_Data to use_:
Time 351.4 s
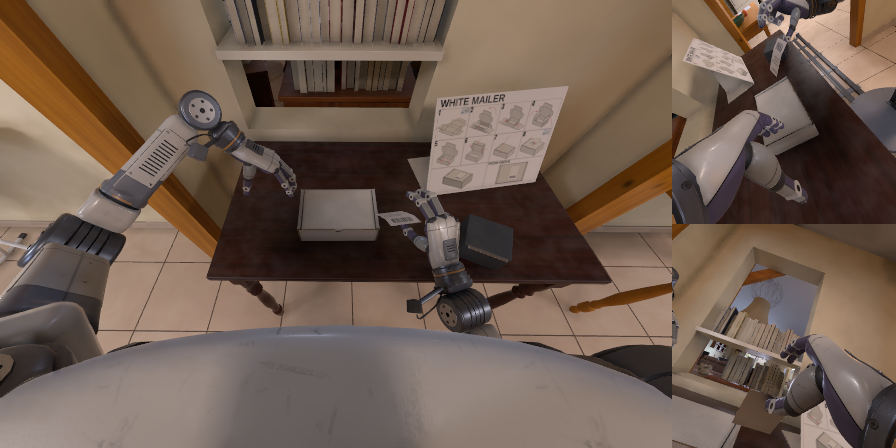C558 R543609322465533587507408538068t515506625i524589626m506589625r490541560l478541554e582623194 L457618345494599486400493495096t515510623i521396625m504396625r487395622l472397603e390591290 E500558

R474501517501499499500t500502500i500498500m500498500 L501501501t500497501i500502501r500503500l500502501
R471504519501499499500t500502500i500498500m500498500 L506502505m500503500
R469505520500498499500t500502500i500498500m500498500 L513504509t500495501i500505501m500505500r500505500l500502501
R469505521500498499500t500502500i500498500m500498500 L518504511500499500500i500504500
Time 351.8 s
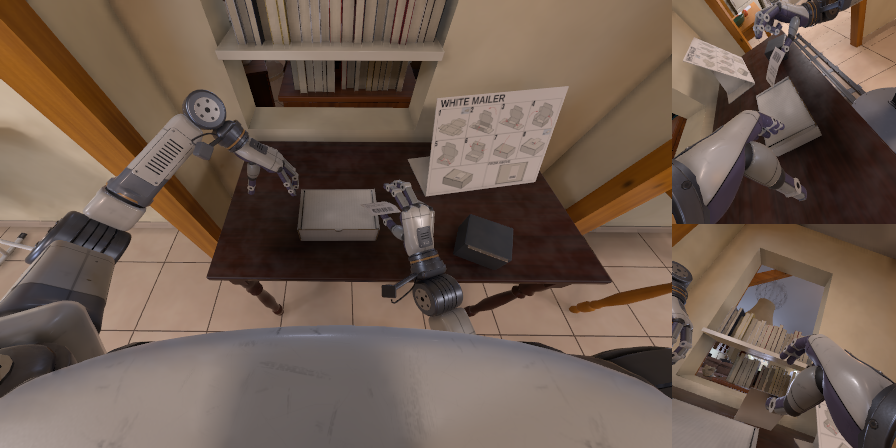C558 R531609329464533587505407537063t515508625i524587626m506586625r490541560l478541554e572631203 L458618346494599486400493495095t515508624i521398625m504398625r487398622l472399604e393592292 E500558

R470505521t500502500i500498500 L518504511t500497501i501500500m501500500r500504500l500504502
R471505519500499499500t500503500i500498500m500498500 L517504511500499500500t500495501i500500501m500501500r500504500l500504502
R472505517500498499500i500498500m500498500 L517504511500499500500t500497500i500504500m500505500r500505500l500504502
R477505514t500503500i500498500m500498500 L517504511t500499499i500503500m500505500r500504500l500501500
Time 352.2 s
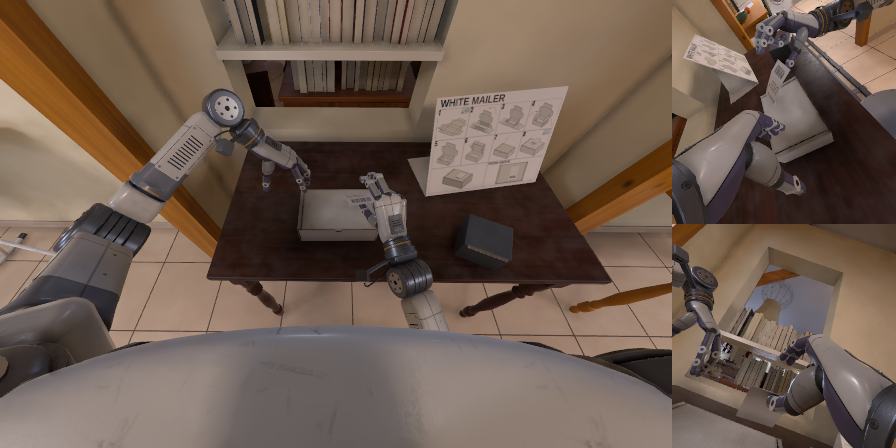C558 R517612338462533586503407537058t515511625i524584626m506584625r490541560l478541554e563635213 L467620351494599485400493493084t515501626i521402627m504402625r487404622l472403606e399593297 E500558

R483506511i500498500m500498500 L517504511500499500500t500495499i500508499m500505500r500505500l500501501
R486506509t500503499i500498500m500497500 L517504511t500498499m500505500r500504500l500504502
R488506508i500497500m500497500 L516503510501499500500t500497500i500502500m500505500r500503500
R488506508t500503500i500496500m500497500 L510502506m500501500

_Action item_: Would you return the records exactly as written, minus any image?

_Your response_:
Time 351.4 s
C558 R543609322465533587507408538068t515506625i524589626m506589625r490541560l478541554e582623194 L457618345494599486400493495096t515510623i521396625m504396625r487395622l472397603e390591290 E500558

R474501517501499499500t500502500i500498500m500498500 L501501501t500497501i500502501r500503500l500502501
R471504519501499499500t500502500i500498500m500498500 L506502505m500503500
R469505520500498499500t500502500i500498500m500498500 L513504509t500495501i500505501m500505500r500505500l500502501
R469505521500498499500t500502500i500498500m500498500 L518504511500499500500i500504500
Time 351.8 s
C558 R531609329464533587505407537063t515508625i524587626m506586625r490541560l478541554e572631203 L458618346494599486400493495095t515508624i521398625m504398625r487398622l472399604e393592292 E500558

R470505521t500502500i500498500 L518504511t500497501i501500500m501500500r500504500l500504502
R471505519500499499500t500503500i500498500m500498500 L517504511500499500500t500495501i500500501m500501500r500504500l500504502
R472505517500498499500i500498500m500498500 L517504511500499500500t500497500i500504500m500505500r500505500l500504502
R477505514t500503500i500498500m500498500 L517504511t500499499i500503500m500505500r500504500l500501500
Time 352.2 s
C558 R517612338462533586503407537058t515511625i524584626m506584625r490541560l478541554e563635213 L467620351494599485400493493084t515501626i521402627m504402625r487404622l472403606e399593297 E500558

R483506511i500498500m500498500 L517504511500499500500t500495499i500508499m500505500r500505500l500501501
R486506509t500503499i500498500m500497500 L517504511t500498499m500505500r500504500l500504502
R488506508i500497500m500497500 L516503510501499500500t500497500i500502500m500505500r500503500
R488506508t500503500i500496500m500497500 L510502506m500501500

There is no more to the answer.